Contributions by other people



Gary Barwin

For A Number of Years

I found a moustache by the side of the road, kept it in a jar on my desk. I punched holes in the jar's lid, provided it adequate food. All afternoon I watched as the hairs of the moustache swayed like a miniature field of dark wheat, but then just before supper a stillness came over the jar as if a grim frost had passed through. After several days, I buried the jar beneath the roots of a tree by a barbershop.

Though I looked for hours in the roadside grass, I could not find another moustache. Instead, I attempted to will a moustache to appear on the face of my younger brother. I would stare at him through dinner as he ate his potatoes, boiled chicken or jello. At night I'd throw bottles of Aqua Velva into the river, watch them bob then splinter on the rocks. Though my brother was only nine and already as tall as me, I tried to hasten his growth, adding the appropriate substances to his breakfast. But nothing it seemed would make a moustache appear -- not bedrest, not a stay in the hospital overnight.

At school, moustaches began to appear on the faces of boys in my class. I did not feel that I was responsible for these unnecessary growths. I had desired but a single moustache, which I felt was reasonable, not so immodest as an entire eighth-grade crop.

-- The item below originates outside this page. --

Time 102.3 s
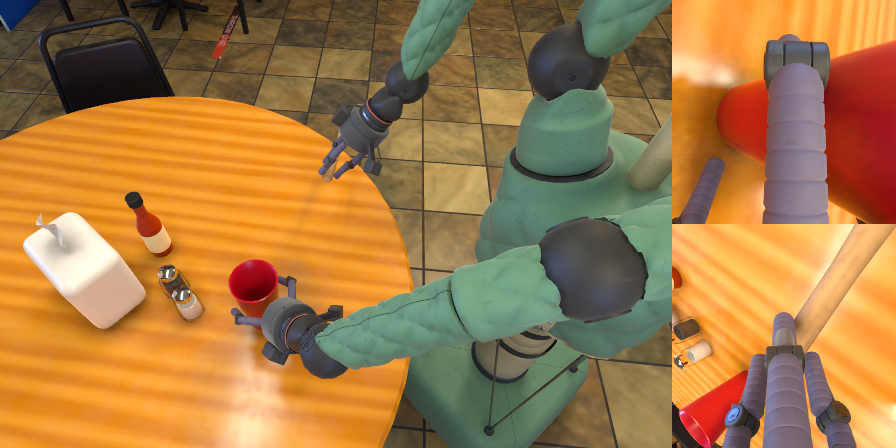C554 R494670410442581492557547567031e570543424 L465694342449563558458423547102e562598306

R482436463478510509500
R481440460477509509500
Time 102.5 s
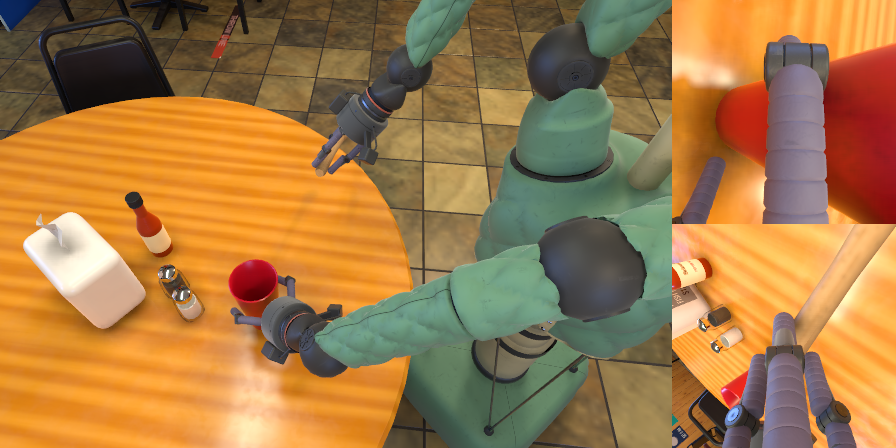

I decided in secret to try cultivating a moustache upon my own lip. I prayed for it to grow. I stole my father's razor, mixed his hairspray with milk. I spent time with my grandad, walked by bars. I felt certain that when spring came, my moustache would grow.

By February, I noticed a certain growth on my lip, one that wouldn't wash off. I was unable to harvest this pale corn. It grew all summer, until it began to curl. I was given a shaving kit and with this was finally able to collect and store this more robust growth in a jar, where it lead a happy, though fairly quiet life, for a number of years.